Examples
Five practical Apify examples: single URL scrape, full crawler run, dataset retrieval, scheduled actor runs, and task-based scrape jobs.
Example 1: Scrape a Product Page and Extract Structured Data
{
"resource": "actor",
"operation": "scrapeSingleUrl",
"api_token": "{{ credentials.apify_token }}",
"url": "{{ vars.competitor_product_url }}",
"wait_for_selector_css": ".product-price",
"extract_html": false,
"extract_text": true,
"take_screenshot": true,
"screenshot_width": 1280
}
Expected outcome: The success port fires with
text containing the full page text and screenshotBase64 containing a PNG of the page. Connect a DataMapping node to parse out the price and title using regex or string expressions.Example 2: Run a Full Website Crawler Actor and Poll for Completion
// Step 1 — actor/run node
{
"resource": "actor",
"operation": "run",
"api_token": "{{ credentials.apify_token }}",
"actor_id": "apify/website-content-crawler",
"memory_mb": 1024,
"timeout_seconds": 600,
"input_json": "{\"startUrls\":[{\"url\":\"{{ vars.target_website }}\"}],\"maxCrawlDepth\":3,\"maxCrawlPages\":200}"
}
// Step 2 — Delay node (30 seconds)
// Step 3 — actorRun/getRun node (loop until status !== "RUNNING")
{
"resource": "actorRun",
"operation": "getRun",
"api_token": "{{ credentials.apify_token }}",
"run_id": "{{ nodes.step1.id }}"
}
Expected outcome: After the loop exits with
status = "SUCCEEDED", route to dataset/getItems using defaultDatasetId from the run object to retrieve all crawled pages.Example 3: Get Items from a Completed Dataset Run
{
"resource": "dataset",
"operation": "getItems",
"api_token": "{{ credentials.apify_token }}",
"dataset_id": "{{ vars.dataset_id }}",
"clean": true,
"limit": 100,
"offset": 0,
"fields": "title,price,url,sku"
}
Expected outcome: The success port returns an
items array of up to 100 objects, each containing only the four requested fields. Feed this into a Loop node to process each product record individually.Example 4: Schedule Actor Runs and Process Results
// Triggered by ScheduledTrigger (daily 06:00)

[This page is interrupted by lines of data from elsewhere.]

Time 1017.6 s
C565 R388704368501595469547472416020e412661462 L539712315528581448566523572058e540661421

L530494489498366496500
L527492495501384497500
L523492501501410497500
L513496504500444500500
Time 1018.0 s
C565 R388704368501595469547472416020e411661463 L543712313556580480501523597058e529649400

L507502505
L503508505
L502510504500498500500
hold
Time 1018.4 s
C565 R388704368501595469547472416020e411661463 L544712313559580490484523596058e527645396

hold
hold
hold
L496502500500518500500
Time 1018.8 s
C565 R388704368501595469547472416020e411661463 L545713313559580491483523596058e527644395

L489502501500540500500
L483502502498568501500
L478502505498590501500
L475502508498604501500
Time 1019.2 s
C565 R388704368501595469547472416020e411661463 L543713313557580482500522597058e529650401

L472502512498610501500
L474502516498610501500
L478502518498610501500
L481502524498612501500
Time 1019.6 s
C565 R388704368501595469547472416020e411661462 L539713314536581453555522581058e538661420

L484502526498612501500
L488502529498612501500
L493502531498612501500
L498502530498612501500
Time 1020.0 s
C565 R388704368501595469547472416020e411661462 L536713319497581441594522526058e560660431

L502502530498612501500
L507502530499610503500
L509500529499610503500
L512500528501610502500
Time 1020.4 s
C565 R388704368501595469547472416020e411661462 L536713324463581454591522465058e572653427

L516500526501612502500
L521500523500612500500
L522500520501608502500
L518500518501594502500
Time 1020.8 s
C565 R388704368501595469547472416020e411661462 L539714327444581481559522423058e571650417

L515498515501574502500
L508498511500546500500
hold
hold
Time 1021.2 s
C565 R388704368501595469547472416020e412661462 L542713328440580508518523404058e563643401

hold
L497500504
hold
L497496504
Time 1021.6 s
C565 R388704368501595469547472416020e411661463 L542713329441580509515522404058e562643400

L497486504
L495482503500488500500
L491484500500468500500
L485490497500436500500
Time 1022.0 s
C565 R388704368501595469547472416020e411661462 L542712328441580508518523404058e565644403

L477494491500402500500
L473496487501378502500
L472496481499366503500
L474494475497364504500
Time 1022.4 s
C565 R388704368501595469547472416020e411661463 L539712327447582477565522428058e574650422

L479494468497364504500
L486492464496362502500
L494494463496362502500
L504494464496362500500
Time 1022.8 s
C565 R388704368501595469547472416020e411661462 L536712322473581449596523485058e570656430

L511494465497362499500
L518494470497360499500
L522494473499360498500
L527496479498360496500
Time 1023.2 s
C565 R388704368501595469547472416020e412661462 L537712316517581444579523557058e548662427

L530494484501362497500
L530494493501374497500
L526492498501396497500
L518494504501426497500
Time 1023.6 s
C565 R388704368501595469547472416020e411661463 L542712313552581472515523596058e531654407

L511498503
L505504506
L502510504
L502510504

// Apify node — actor/runAndGetDatasetItems
{
"resource": "actor",
"operation": "runAndGetDatasetItems",
"api_token": "{{ credentials.apify_token }}",
"actor_id": "apify/cheerio-scraper",
"memory_mb": 512,
"timeout_seconds": 300,
"max_items": 500,
"input_json": "{\"startUrls\":[{\"url\":\"{{ vars.pricing_page }}\"}],\"pageFunction\":\"async ({ $, request }) => ({ product: $('h1').text(), price: $('.price').text(), url: request.url })\"}"
}
// Loop node over items array
// → IfCondition: items[i].price !== vars.last_known_prices[items[i].product]
// → MongoDB/insertOne to record price change with timestamp
Expected outcome: Each morning, fresh pricing data is collected and only changed prices are written to MongoDB, building a historical price change log for analytics.
Example 5: Use actorTask for Pre-configured Scrape Jobs
{
"resource": "actorTask",
"operation": "runAndGetDatasetItems",
"api_token": "{{ credentials.apify_token }}",
"task_id": "{{ vars.apify_task_id }}",
"max_items": 200
}
// Override task input for this specific run only (optional):
{
"resource": "actorTask",
"operation": "runAndGetDatasetItems",
"api_token": "{{ credentials.apify_token }}",
"task_id": "{{ vars.apify_task_id }}",
"input_json": "{\"startDate\":\"{{ vars.report_start_date }}\",\"endDate\":\"{{ vars.report_end_date }}\"}",
"max_items": 1000
}
Expected outcome: The task runs with its saved actor configuration. The first variant uses the saved input as-is. The second variant passes a date range override — useful for parameterised report generation without exposing full actor configuration details to the workflow.